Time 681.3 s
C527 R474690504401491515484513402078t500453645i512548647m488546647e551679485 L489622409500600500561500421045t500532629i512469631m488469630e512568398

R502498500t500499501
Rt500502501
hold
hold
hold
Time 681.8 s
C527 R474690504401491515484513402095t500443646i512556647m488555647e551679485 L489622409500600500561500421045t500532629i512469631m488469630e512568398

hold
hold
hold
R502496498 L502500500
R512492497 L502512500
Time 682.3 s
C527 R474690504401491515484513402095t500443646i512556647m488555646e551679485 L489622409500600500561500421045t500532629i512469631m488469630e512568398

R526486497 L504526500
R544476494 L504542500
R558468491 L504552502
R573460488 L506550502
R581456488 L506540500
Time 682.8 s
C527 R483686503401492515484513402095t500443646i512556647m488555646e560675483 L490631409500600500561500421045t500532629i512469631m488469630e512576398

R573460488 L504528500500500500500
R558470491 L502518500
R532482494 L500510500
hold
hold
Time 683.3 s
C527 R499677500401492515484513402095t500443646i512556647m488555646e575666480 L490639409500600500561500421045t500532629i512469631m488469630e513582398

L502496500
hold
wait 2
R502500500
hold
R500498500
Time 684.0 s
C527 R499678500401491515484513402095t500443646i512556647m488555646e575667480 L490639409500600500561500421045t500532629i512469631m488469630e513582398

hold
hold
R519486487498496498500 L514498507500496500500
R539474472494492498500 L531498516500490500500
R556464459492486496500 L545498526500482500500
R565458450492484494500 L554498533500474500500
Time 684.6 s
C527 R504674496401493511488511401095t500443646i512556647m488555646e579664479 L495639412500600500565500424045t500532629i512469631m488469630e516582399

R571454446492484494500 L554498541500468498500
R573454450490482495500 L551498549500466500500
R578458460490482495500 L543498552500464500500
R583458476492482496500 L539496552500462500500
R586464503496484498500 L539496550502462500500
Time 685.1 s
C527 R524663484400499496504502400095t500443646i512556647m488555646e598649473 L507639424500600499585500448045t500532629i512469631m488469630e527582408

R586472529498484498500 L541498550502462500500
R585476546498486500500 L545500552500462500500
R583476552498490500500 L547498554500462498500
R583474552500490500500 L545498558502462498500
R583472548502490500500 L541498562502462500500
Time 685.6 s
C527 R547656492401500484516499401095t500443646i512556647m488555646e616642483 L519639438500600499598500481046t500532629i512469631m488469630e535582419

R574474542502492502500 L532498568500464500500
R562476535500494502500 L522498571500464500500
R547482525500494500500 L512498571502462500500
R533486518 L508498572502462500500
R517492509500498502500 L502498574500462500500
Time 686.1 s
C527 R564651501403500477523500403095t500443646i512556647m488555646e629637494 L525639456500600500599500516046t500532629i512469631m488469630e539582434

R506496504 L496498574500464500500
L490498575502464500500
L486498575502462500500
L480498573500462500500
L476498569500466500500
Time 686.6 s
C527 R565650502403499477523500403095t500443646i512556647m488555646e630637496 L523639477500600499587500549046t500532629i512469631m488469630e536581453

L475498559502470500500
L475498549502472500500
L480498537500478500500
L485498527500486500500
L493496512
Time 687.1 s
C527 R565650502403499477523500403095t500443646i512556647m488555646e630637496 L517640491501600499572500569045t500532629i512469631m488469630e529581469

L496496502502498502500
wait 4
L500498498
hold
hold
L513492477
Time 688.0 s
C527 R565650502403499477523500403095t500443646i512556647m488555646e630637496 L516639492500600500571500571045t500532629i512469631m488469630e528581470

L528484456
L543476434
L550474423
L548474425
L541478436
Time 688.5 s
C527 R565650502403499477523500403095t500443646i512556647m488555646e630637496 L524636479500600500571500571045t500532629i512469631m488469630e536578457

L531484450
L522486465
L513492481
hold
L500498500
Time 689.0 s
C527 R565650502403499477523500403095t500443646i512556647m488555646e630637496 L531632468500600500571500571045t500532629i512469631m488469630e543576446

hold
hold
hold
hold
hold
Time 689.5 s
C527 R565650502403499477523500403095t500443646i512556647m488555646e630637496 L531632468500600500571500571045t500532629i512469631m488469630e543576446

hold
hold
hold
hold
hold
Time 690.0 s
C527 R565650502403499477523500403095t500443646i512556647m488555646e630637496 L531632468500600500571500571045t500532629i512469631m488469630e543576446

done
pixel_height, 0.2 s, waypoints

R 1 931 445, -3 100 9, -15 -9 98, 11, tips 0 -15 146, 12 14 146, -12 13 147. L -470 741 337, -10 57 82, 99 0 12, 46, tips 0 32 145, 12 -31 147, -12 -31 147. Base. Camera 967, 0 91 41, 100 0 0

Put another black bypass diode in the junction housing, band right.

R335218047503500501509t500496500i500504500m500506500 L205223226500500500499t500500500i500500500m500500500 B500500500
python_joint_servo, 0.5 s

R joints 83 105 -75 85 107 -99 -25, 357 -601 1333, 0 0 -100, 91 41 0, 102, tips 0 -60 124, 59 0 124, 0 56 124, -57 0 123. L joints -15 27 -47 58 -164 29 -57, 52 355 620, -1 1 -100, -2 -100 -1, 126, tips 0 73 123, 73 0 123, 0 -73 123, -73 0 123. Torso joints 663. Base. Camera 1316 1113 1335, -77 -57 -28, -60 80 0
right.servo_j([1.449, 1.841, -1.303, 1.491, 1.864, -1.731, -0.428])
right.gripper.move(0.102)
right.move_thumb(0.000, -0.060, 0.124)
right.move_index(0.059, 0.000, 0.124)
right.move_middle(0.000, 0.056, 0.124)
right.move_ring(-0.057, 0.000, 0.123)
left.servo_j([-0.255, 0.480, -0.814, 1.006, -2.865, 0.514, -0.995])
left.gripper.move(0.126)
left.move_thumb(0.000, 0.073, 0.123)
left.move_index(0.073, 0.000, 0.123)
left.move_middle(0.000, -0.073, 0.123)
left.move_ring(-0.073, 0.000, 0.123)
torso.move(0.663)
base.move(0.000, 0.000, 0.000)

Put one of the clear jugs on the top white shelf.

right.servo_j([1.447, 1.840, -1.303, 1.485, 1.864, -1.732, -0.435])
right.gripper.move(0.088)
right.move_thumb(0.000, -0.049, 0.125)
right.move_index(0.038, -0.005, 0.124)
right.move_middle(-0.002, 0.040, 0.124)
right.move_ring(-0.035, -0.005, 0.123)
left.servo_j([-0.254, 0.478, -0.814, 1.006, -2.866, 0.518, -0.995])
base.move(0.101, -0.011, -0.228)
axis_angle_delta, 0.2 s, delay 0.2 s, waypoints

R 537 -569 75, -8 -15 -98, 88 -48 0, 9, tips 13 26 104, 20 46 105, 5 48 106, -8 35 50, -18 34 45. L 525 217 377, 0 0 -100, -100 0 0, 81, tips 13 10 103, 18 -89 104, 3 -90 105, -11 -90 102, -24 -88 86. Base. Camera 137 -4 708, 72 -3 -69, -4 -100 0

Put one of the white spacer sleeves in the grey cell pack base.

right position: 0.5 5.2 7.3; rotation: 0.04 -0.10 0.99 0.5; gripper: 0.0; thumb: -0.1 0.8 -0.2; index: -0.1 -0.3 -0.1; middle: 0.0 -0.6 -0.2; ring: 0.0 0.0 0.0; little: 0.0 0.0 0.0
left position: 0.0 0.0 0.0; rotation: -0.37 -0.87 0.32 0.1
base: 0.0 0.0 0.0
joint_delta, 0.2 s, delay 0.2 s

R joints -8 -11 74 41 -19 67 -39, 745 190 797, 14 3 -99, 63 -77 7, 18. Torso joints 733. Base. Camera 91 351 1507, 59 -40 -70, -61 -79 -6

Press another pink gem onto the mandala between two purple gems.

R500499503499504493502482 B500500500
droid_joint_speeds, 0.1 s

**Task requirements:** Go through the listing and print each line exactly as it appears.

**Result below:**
Time 681.3 s
C527 R474690504401491515484513402078t500453645i512548647m488546647e551679485 L489622409500600500561500421045t500532629i512469631m488469630e512568398

R502498500t500499501
Rt500502501
hold
hold
hold
Time 681.8 s
C527 R474690504401491515484513402095t500443646i512556647m488555647e551679485 L489622409500600500561500421045t500532629i512469631m488469630e512568398

hold
hold
hold
R502496498 L502500500
R512492497 L502512500
Time 682.3 s
C527 R474690504401491515484513402095t500443646i512556647m488555646e551679485 L489622409500600500561500421045t500532629i512469631m488469630e512568398

R526486497 L504526500
R544476494 L504542500
R558468491 L504552502
R573460488 L506550502
R581456488 L506540500
Time 682.8 s
C527 R483686503401492515484513402095t500443646i512556647m488555646e560675483 L490631409500600500561500421045t500532629i512469631m488469630e512576398

R573460488 L504528500500500500500
R558470491 L502518500
R532482494 L500510500
hold
hold
Time 683.3 s
C527 R499677500401492515484513402095t500443646i512556647m488555646e575666480 L490639409500600500561500421045t500532629i512469631m488469630e513582398

L502496500
hold
wait 2
R502500500
hold
R500498500
Time 684.0 s
C527 R499678500401491515484513402095t500443646i512556647m488555646e575667480 L490639409500600500561500421045t500532629i512469631m488469630e513582398

hold
hold
R519486487498496498500 L514498507500496500500
R539474472494492498500 L531498516500490500500
R556464459492486496500 L545498526500482500500
R565458450492484494500 L554498533500474500500
Time 684.6 s
C527 R504674496401493511488511401095t500443646i512556647m488555646e579664479 L495639412500600500565500424045t500532629i512469631m488469630e516582399

R571454446492484494500 L554498541500468498500
R573454450490482495500 L551498549500466500500
R578458460490482495500 L543498552500464500500
R583458476492482496500 L539496552500462500500
R586464503496484498500 L539496550502462500500
Time 685.1 s
C527 R524663484400499496504502400095t500443646i512556647m488555646e598649473 L507639424500600499585500448045t500532629i512469631m488469630e527582408

R586472529498484498500 L541498550502462500500
R585476546498486500500 L545500552500462500500
R583476552498490500500 L547498554500462498500
R583474552500490500500 L545498558502462498500
R583472548502490500500 L541498562502462500500
Time 685.6 s
C527 R547656492401500484516499401095t500443646i512556647m488555646e616642483 L519639438500600499598500481046t500532629i512469631m488469630e535582419

R574474542502492502500 L532498568500464500500
R562476535500494502500 L522498571500464500500
R547482525500494500500 L512498571502462500500
R533486518 L508498572502462500500
R517492509500498502500 L502498574500462500500
Time 686.1 s
C527 R564651501403500477523500403095t500443646i512556647m488555646e629637494 L525639456500600500599500516046t500532629i512469631m488469630e539582434

R506496504 L496498574500464500500
L490498575502464500500
L486498575502462500500
L480498573500462500500
L476498569500466500500
Time 686.6 s
C527 R565650502403499477523500403095t500443646i512556647m488555646e630637496 L523639477500600499587500549046t500532629i512469631m488469630e536581453

L475498559502470500500
L475498549502472500500
L480498537500478500500
L485498527500486500500
L493496512
Time 687.1 s
C527 R565650502403499477523500403095t500443646i512556647m488555646e630637496 L517640491501600499572500569045t500532629i512469631m488469630e529581469

L496496502502498502500
wait 4
L500498498
hold
hold
L513492477
Time 688.0 s
C527 R565650502403499477523500403095t500443646i512556647m488555646e630637496 L516639492500600500571500571045t500532629i512469631m488469630e528581470

L528484456
L543476434
L550474423
L548474425
L541478436
Time 688.5 s
C527 R565650502403499477523500403095t500443646i512556647m488555646e630637496 L524636479500600500571500571045t500532629i512469631m488469630e536578457

L531484450
L522486465
L513492481
hold
L500498500
Time 689.0 s
C527 R565650502403499477523500403095t500443646i512556647m488555646e630637496 L531632468500600500571500571045t500532629i512469631m488469630e543576446

hold
hold
hold
hold
hold
Time 689.5 s
C527 R565650502403499477523500403095t500443646i512556647m488555646e630637496 L531632468500600500571500571045t500532629i512469631m488469630e543576446

hold
hold
hold
hold
hold
Time 690.0 s
C527 R565650502403499477523500403095t500443646i512556647m488555646e630637496 L531632468500600500571500571045t500532629i512469631m488469630e543576446

done
pixel_height, 0.2 s, waypoints

R 1 931 445, -3 100 9, -15 -9 98, 11, tips 0 -15 146, 12 14 146, -12 13 147. L -470 741 337, -10 57 82, 99 0 12, 46, tips 0 32 145, 12 -31 147, -12 -31 147. Base. Camera 967, 0 91 41, 100 0 0

Put another black bypass diode in the junction housing, band right.

R335218047503500501509t500496500i500504500m500506500 L205223226500500500499t500500500i500500500m500500500 B500500500
python_joint_servo, 0.5 s

R joints 83 105 -75 85 107 -99 -25, 357 -601 1333, 0 0 -100, 91 41 0, 102, tips 0 -60 124, 59 0 124, 0 56 124, -57 0 123. L joints -15 27 -47 58 -164 29 -57, 52 355 620, -1 1 -100, -2 -100 -1, 126, tips 0 73 123, 73 0 123, 0 -73 123, -73 0 123. Torso joints 663. Base. Camera 1316 1113 1335, -77 -57 -28, -60 80 0
right.servo_j([1.449, 1.841, -1.303, 1.491, 1.864, -1.731, -0.428])
right.gripper.move(0.102)
right.move_thumb(0.000, -0.060, 0.124)
right.move_index(0.059, 0.000, 0.124)
right.move_middle(0.000, 0.056, 0.124)
right.move_ring(-0.057, 0.000, 0.123)
left.servo_j([-0.255, 0.480, -0.814, 1.006, -2.865, 0.514, -0.995])
left.gripper.move(0.126)
left.move_thumb(0.000, 0.073, 0.123)
left.move_index(0.073, 0.000, 0.123)
left.move_middle(0.000, -0.073, 0.123)
left.move_ring(-0.073, 0.000, 0.123)
torso.move(0.663)
base.move(0.000, 0.000, 0.000)

Put one of the clear jugs on the top white shelf.

right.servo_j([1.447, 1.840, -1.303, 1.485, 1.864, -1.732, -0.435])
right.gripper.move(0.088)
right.move_thumb(0.000, -0.049, 0.125)
right.move_index(0.038, -0.005, 0.124)
right.move_middle(-0.002, 0.040, 0.124)
right.move_ring(-0.035, -0.005, 0.123)
left.servo_j([-0.254, 0.478, -0.814, 1.006, -2.866, 0.518, -0.995])
base.move(0.101, -0.011, -0.228)
axis_angle_delta, 0.2 s, delay 0.2 s, waypoints

R 537 -569 75, -8 -15 -98, 88 -48 0, 9, tips 13 26 104, 20 46 105, 5 48 106, -8 35 50, -18 34 45. L 525 217 377, 0 0 -100, -100 0 0, 81, tips 13 10 103, 18 -89 104, 3 -90 105, -11 -90 102, -24 -88 86. Base. Camera 137 -4 708, 72 -3 -69, -4 -100 0

Put one of the white spacer sleeves in the grey cell pack base.

right position: 0.5 5.2 7.3; rotation: 0.04 -0.10 0.99 0.5; gripper: 0.0; thumb: -0.1 0.8 -0.2; index: -0.1 -0.3 -0.1; middle: 0.0 -0.6 -0.2; ring: 0.0 0.0 0.0; little: 0.0 0.0 0.0
left position: 0.0 0.0 0.0; rotation: -0.37 -0.87 0.32 0.1
base: 0.0 0.0 0.0
joint_delta, 0.2 s, delay 0.2 s

R joints -8 -11 74 41 -19 67 -39, 745 190 797, 14 3 -99, 63 -77 7, 18. Torso joints 733. Base. Camera 91 351 1507, 59 -40 -70, -61 -79 -6

Press another pink gem onto the mandala between two purple gems.

R500499503499504493502482 B500500500
droid_joint_speeds, 0.1 s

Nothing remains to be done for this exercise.